Abstract

The October 2009 Per Jacobsson Lecture, delivered in Istanbul in conjunction with the 2009 Annual Meetings of the IMF and World Bank, examined the issue of longer-run growth prospects for the global economy following the recent global economic crisis. Will the world be able, in the five to ten years after the crisis abates, to return to the very rapid kind of economic growth sustained in the five years leading up to it? Noting that recent debate on the topic has focused on demand-side factors, neglecting the key area of supply-side sources of growth, Kemal Dervis, the 2009 Per Jacobsson lecturer, argues that contrary to the majority view that limited, below-trend growth is likely to prevail for some time, there is probably potential for very rapid growth in the world economy over the coming decade, thanks to strong supply-side factors.
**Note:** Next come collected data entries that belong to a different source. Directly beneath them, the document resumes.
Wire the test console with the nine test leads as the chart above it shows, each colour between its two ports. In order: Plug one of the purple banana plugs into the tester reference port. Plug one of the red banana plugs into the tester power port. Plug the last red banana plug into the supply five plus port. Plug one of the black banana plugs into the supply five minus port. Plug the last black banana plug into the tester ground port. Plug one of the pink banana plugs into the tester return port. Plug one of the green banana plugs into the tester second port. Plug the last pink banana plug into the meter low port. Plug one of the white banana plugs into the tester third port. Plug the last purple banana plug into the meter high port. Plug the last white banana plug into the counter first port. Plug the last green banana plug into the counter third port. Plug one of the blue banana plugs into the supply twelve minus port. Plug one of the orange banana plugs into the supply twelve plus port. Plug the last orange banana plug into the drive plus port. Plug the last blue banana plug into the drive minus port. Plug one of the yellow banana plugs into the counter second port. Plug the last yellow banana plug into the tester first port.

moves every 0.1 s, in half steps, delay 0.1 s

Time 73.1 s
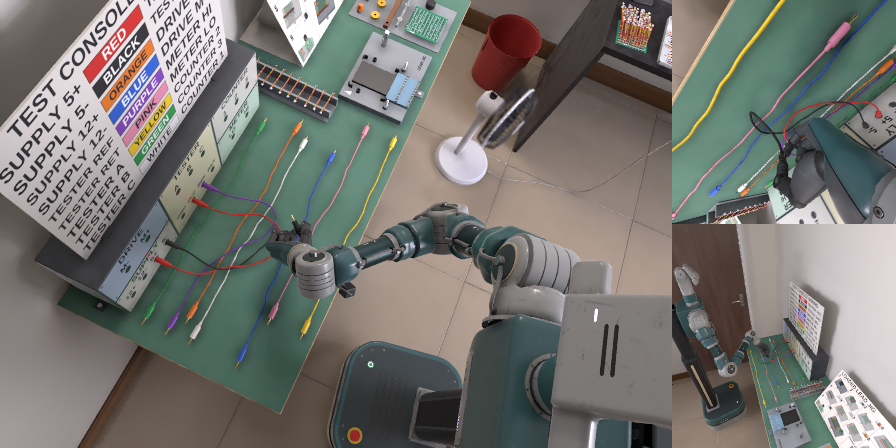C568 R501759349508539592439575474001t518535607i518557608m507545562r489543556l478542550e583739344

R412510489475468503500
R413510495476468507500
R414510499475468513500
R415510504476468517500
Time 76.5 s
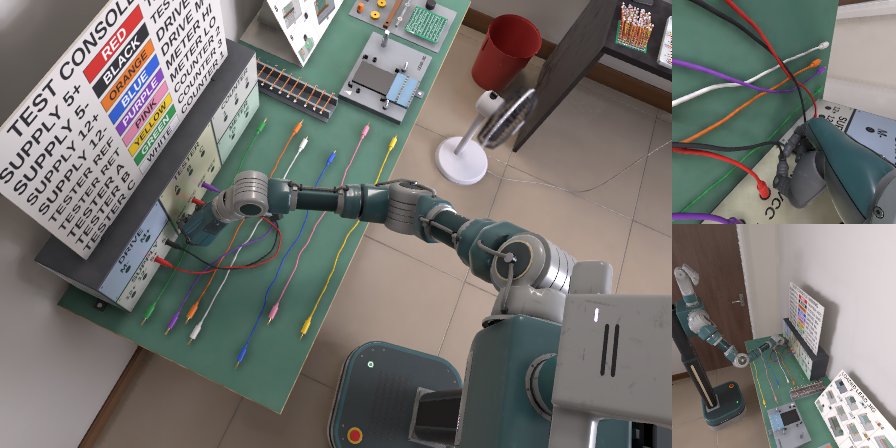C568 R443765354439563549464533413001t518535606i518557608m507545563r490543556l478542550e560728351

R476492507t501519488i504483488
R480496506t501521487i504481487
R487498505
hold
Whether such growth can be realized depends, however, on demand-side management both at the national level and through improved global macroeconomic policy coordination.

Kemal Derviş

Dr. Kemal Derviş is Vice President and Director of the Global Economy and Development Program at the Brookings Institution and a member of the Board of Overseers of Sabanci University in Istanbul. He is also Chairman of the International Advisory Board of Akbank and an Advisor to the Director-General of the International Labour Organization.

Until recently, Dr. Derviş was the Executive Head of the United Nations Development Programme and Chair of the United Nations Development Group. From 2002 to 2005, he served as a member of the Turkish Parliament, representing his native city of Istanbul. Prior to his tenure in Parliament, he served as the country’s Minister of Economic Affairs and the Treasury.

Before his service in the Turkish government, Dr. Derviş had a lengthy career at the World Bank, where he became Vice President for the Middle East and North Africa in 1996 and Vice President for Poverty Reduction and Economic Management in 2000.

Dr. Derviş earned his bachelor’s and master’s degrees in economics from the London School of Economics and his doctorate from Princeton University. His most recent book, A Better Globalization, was published in 2005.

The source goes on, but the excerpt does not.